Grub2 weirdness

Today, I brought my system down to change a plug on the onboard sound card. When I tried to bring it up, I got the “No operating system found” message. I’m single booting openSUSE 12.3 with the UEFI FAT32 partition and the root partition on a SSD. The tmp and home partitions are on a 1T mechanical drive. This system had not been down for quite some time, so there were several YOU updates done, and I did update evolution from build.opensuse.org/GNOME.

The machine was OK, I could boot a KDE Live CD copy, but the SSD drive was not showing up as bootable in the BIOS screen. First move, update the BIOS on my system board. Didn’t help. I was concerned that the SSD drive was going bad. After starting with the Live CD, I poked around for a while and could read and write to the FAT partition of the SSD. I started the machine with a copy of Super Grub2, it found the grubx64.efi file on the SSD and the computer came up like it should. Proved the SSD was still working. I ran grub2-mkconfig without success. I’ll spare you the long list of stuff I tried but found that, in order to accept a device as bootable, there had to be a FAT partition, with a folder named EFI, containing a folder containing a valid .efi file.

The default file structure on the UEFI FAT partition is /EFI/opensuse/grubx64.efi. With that structure, my computer will not boot. I had to change the name of both the opensuse folder and the grubx64.efi file. If I change the folder named opensuse to anything else, the machine will start to come up, but will not finish. When I change the name of grubx64.efi to anything else, the machine will boot properly as long as the opensuse folder has been renamed.

Obviously, the problem is not in openSUSE, but in grub2. On 16 August, there was an update to grub. Grub2, grub2-efi, grub2-x86_64.efi and so on were contained in the YOU update I did. I find it hard to believe though, that I’m the only one who had a problem. Although my system is operating now, I’m concerned that, in the future, something will require an update to something in grub that will break it again.

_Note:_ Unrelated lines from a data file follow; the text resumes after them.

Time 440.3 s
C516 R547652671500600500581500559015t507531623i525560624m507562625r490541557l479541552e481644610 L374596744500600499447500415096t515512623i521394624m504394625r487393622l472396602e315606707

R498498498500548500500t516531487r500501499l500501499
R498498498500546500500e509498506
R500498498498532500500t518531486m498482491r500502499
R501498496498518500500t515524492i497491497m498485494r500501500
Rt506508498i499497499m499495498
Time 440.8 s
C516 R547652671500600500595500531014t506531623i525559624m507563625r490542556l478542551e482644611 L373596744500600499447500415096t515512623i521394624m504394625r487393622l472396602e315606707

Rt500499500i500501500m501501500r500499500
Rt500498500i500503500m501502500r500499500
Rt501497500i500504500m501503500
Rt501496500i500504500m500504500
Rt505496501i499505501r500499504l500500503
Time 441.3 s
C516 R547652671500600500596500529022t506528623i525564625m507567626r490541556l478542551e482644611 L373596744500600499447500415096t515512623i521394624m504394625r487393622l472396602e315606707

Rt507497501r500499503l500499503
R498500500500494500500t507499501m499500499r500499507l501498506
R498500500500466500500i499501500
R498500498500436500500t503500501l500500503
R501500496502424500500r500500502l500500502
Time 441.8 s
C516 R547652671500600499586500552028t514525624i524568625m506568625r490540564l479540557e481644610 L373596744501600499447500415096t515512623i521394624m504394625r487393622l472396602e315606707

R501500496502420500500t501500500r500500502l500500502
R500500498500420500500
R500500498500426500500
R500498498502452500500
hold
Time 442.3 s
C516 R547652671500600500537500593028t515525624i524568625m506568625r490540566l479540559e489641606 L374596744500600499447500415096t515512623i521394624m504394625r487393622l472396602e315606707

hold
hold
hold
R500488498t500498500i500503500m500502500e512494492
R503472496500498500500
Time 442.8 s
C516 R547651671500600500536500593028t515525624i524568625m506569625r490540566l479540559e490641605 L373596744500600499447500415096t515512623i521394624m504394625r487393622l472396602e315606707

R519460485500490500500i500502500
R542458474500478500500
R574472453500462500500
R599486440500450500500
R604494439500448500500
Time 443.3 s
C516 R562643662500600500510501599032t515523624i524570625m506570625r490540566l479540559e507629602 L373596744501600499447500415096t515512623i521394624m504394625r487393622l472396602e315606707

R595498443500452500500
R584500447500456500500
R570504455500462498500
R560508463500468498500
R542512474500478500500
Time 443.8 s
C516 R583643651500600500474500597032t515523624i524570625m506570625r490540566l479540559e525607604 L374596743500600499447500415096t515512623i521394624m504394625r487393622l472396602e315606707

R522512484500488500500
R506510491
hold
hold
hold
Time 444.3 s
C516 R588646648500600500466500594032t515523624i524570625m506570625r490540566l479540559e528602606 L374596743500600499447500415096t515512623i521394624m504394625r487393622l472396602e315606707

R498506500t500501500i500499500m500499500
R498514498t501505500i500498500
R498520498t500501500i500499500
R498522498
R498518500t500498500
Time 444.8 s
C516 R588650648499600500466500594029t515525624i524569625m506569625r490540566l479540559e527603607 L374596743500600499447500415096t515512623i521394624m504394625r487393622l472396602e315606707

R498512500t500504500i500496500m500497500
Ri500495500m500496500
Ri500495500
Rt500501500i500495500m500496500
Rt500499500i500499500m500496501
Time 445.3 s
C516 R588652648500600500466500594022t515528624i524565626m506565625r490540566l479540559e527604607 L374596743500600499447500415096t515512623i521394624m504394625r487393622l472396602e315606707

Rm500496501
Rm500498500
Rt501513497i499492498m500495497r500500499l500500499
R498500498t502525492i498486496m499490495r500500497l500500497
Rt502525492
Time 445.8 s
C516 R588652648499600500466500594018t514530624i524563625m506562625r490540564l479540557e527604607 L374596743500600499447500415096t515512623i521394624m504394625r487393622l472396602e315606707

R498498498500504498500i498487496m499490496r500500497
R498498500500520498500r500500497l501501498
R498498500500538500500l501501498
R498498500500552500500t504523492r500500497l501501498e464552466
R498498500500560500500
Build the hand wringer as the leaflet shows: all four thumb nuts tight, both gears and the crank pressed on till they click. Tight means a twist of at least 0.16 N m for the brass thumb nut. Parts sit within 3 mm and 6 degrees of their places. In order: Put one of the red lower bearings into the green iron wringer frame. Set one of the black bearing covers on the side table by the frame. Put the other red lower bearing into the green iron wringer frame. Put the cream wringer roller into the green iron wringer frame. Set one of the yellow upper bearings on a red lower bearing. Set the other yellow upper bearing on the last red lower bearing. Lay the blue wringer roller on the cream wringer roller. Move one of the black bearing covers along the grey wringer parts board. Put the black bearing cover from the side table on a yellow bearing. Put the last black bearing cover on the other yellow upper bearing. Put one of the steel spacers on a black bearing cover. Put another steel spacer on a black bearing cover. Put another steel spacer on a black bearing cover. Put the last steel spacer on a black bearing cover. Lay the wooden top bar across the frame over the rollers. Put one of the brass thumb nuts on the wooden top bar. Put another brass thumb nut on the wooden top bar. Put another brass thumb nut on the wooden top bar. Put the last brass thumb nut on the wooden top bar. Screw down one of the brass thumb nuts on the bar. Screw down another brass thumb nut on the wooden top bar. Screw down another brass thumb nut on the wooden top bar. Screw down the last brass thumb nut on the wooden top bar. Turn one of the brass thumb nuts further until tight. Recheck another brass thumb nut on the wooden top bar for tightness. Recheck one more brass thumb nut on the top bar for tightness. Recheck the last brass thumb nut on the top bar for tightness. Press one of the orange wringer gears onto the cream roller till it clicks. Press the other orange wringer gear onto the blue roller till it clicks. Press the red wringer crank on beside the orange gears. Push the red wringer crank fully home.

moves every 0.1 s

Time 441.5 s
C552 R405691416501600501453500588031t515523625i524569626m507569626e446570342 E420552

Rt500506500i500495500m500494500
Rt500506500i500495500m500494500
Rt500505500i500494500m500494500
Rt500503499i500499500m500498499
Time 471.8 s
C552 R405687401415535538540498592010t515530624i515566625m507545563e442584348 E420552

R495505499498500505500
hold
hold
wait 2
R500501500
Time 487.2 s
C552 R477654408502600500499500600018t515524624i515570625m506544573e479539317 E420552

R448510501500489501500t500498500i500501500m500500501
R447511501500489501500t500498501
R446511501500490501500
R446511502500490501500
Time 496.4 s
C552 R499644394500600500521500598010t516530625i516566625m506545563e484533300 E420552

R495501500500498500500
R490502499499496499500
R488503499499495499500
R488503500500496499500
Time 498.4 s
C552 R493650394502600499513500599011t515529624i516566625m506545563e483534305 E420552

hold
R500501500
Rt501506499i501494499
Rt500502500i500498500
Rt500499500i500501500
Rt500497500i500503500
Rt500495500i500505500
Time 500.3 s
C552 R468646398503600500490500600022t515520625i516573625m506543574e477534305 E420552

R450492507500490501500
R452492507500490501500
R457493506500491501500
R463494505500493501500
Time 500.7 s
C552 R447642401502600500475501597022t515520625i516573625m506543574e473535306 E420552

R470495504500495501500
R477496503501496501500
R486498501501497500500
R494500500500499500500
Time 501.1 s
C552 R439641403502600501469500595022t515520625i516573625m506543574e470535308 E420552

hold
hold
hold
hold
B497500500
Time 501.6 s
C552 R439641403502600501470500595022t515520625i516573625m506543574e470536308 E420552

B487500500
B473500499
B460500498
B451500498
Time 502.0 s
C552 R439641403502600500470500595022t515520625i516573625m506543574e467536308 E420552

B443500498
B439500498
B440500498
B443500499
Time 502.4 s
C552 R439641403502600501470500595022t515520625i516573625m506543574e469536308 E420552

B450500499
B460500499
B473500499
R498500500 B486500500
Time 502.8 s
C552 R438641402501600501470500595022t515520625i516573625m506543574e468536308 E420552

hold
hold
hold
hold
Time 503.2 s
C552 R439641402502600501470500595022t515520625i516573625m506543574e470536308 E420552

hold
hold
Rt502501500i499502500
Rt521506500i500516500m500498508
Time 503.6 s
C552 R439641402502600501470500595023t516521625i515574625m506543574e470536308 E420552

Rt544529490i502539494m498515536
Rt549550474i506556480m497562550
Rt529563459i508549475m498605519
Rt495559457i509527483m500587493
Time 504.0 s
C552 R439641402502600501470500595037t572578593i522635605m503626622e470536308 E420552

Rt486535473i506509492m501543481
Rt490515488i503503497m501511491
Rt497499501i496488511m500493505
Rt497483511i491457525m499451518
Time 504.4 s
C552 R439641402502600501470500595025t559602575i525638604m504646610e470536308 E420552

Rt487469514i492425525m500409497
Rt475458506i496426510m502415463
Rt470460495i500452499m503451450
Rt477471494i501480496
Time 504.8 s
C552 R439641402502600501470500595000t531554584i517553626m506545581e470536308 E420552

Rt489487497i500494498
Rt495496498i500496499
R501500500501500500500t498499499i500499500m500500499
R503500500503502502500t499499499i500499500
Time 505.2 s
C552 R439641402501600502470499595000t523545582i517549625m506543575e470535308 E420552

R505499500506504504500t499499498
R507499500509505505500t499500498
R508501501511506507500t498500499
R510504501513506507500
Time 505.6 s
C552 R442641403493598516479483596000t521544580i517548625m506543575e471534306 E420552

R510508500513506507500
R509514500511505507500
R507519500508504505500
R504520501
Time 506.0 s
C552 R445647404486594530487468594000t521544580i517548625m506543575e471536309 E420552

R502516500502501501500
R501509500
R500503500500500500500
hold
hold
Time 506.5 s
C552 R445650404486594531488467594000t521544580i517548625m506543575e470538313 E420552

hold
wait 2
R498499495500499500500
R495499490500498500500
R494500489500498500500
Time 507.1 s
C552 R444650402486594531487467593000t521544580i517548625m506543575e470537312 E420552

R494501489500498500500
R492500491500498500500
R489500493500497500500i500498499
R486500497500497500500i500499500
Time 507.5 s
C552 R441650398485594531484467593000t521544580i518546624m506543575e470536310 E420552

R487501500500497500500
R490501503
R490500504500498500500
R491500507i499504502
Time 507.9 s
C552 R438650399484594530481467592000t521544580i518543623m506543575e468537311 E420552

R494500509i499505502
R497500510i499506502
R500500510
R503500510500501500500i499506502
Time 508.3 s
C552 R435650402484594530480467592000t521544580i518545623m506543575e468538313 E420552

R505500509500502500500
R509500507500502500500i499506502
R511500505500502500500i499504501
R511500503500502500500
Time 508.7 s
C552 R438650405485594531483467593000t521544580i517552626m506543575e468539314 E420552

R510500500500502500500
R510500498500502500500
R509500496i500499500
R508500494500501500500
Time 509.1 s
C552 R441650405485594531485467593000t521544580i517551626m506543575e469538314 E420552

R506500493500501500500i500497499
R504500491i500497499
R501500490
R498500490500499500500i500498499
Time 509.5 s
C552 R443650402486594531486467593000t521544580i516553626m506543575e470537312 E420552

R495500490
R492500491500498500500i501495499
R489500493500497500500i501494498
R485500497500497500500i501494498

I’m hoping that if someone does have a problem, this message will help. But, I’m hoping even more that someone will say “Oh, you didn’t need to do all that, dummy, here’s how to fix it!”

Bart

Check you plugs. any time you open the box there is a chance of producing a lose connection if you bump the cables

There were several posts about boot problem recently. Unfortunately, each case appears to be different and nobody provided enough information to even try to guess what happened.

In your case it looks like known firmware bug but again - you do not tell what PC you are using, what manufacturer etc.

Please show output of “efibootmgr -v” to look at your firmware boot list.

On Wed 11 Sep 2013 03:16:02 AM CDT, arvidjaar wrote:

montana_suse_user;2583907 Wrote:
> I find it hard to believe though, that I’m the only one who had a
> problem.

There were several posts about boot problem recently. Unfortunately,
each case appears to be different and nobody provided enough information
to even try to guess what happened.

In your case it looks like known firmware bug but again - you do not
tell what PC you are using, what manufacturer etc.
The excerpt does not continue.